In early 2007, Staci Carter reported to California Sun that her husband had used a computer scheme to systematically underreport revenues, which resulted in an underpayment of royalties of approximately $50,000. California Sun commenced a federal district court action, requesting injunctive and declaratory relief under the Lanham Act. It also initiated arbitration against the franchisee parties for damages.
In December 2007 and January 2008, the parties engaged in settlement negotiations through their legal counsel. California Sun proposed that the parties enter into an asset purchase agreement (“APA”), under which it would purchase the franchise.
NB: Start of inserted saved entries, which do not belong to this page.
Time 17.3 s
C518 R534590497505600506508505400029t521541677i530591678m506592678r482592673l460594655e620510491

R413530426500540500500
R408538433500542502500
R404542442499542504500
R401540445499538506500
In a January 4, 2008 e-mail following an oral discussion, counsel for the franchisees outlined agreed-upon points, including a purchase price payment of $85,000 to be made by California Sun to purchase the business, mutual general releases, and cooperation in the turnover of the franchise to the franchisor by Jan. 22, 2008. California Sun's attorney responded by e-mail on Jan. 7, 2008, by typing the word “AGREED” next to each point, and also agreed to circulate a draft APA promptly. The next day, counsel for California Sun informed the court by letter that “the parties had agreed in principle to resolve their differences.”
In the following weeks, California Sun assumed complete control of the franchised business and paid the $85,000 purchase price into an escrow account, to be held pending execution of the APA. California Sun was dissatisfied, however, with the condition of the business ' the franchisees had failed to meet certain financial obligations, the facility was in disrepair, and assets and merchandise that were intended to be included in the purchase had been removed. Although they continued to negotiate, the parties never executed the APA.
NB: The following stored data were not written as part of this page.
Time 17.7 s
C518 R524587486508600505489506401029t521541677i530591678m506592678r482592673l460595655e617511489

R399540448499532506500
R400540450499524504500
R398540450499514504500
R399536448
The franchisees subsequently filed a motion in the Eastern District of Pennsylvania to enforce the settlement agreement, which they alleged consisted of the e-mails between counsel. After an evidentiary hearing, the court found that the e-mails evidenced an enforceable settlement agreement, but it reduced the $85,000 purchase price to $63,983.60, based on California Sun's complaints. California Sun appealed.
In addition to jurisdictional arguments that were quickly dismissed by the court, California Sun argued that: 1) there was no enforceable agreement; 2) any agreement was precluded because of unilateral or mutual mistake; and 3) any agreement should not be enforced based on material breach or unclean hands by the franchisees. To decide whether there was an enforceable agreement, the court considered whether the parties had manifested an intent to be bound and whether the terms were sufficiently definite to be enforced. The court noted that the fact that the agreement was never memorialized in the APA would not prevent enforcement if the terms were sufficiently clear from the e-mails. Importantly, the court held that the e-mails were sufficiently clear to constitute an enforceable agreement, and it found that there was no evidence that the parties believed that the enforceability of the agreement would be contingent on the execution of the APA. It held that because the purchase price had been reduced based on California Sun's complaints, there was no mistake by either party that could preclude the agreement. Finally, it rejected California Sun's allegations of material breach and unclean hands, and it held that the franchisees had not breached the agreement.